The sky in Toronto is always grey, all the buildings are high rises and they are all made of concrete so they are grey as well. There is mentally ill ppl literally everywhere i go. Loads of crime that i even personally got yo experience being a hero in, i stopped a bike thief from cutting a bike lock on a main street at 12pm NOON and held my ground despite him kicking and shouting at me, i was lucky to didn't get stab by a needle. My roommate steals from me. Past dark the streets are scary af full of scary ppl.

>top city in the world
Tbh i just wanna live a simple life on the countryside and write my music and songs and poems to my wife and children one day.
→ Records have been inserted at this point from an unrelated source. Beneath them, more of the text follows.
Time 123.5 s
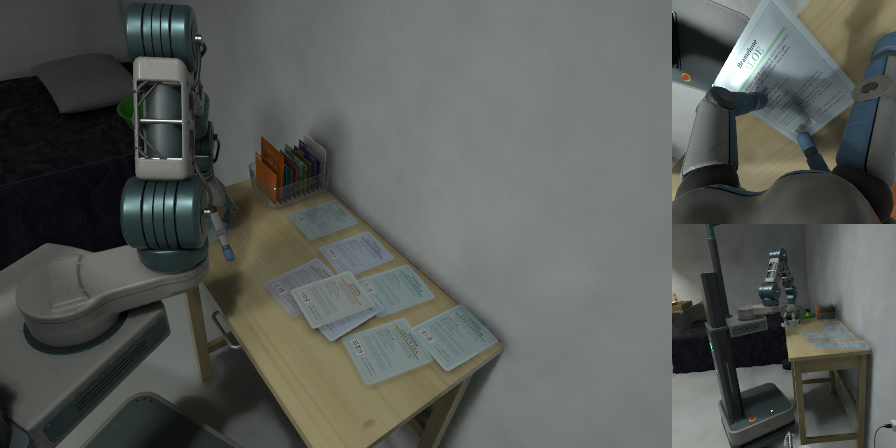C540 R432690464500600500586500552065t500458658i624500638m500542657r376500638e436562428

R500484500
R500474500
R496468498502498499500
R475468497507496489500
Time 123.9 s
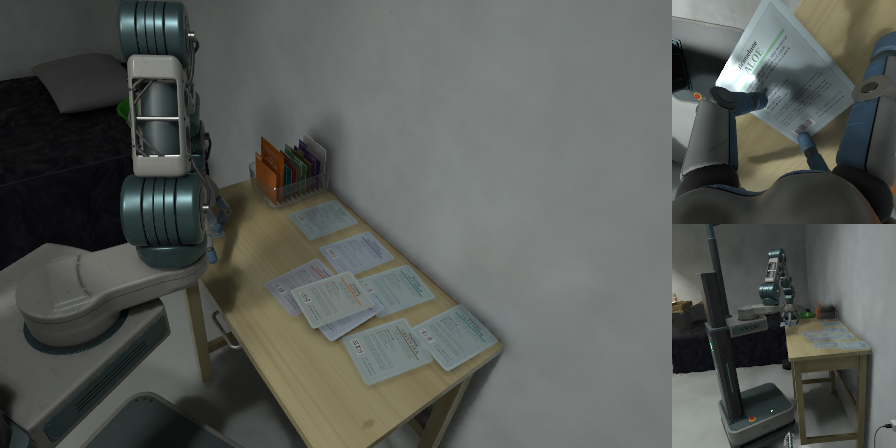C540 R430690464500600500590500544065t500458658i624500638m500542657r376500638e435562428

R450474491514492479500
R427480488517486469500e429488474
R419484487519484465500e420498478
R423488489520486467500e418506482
Toronto is literally a slightly better version of New York but that doesn't make it any less shit.

But id like to be open monded see from ur perspective, where should i travel in Toronto that you think makes it so great?

19
singapore
tuesdays with morrie

feels interesting but i'm only at the start and have yet to delved more into the book. i just got into reading it after having received the book as a gift

I'm the guy who was about to read The Anome in the last incarnation of this thread. I finished the Durdane trilogy. It was alright, but I'm going to take an indefinite break from Vance now. Thinking about reading some Jo Walton.

22
London
Just started Crime & Punishment coming off a reading of Notes from the Underground, which I loved. I can very much see myself enjoying this.

Canadian cities can be very nice but they have isolated pockets of pure hell where all the homeless crazy people cluster in droves.

20 years of permissive drug policies+no mental hospitals= The Downtown Eastside

>23
>Slavlands
>Neuromancer

It's pretty comfy desu. And I am not even a fan of sci-fi.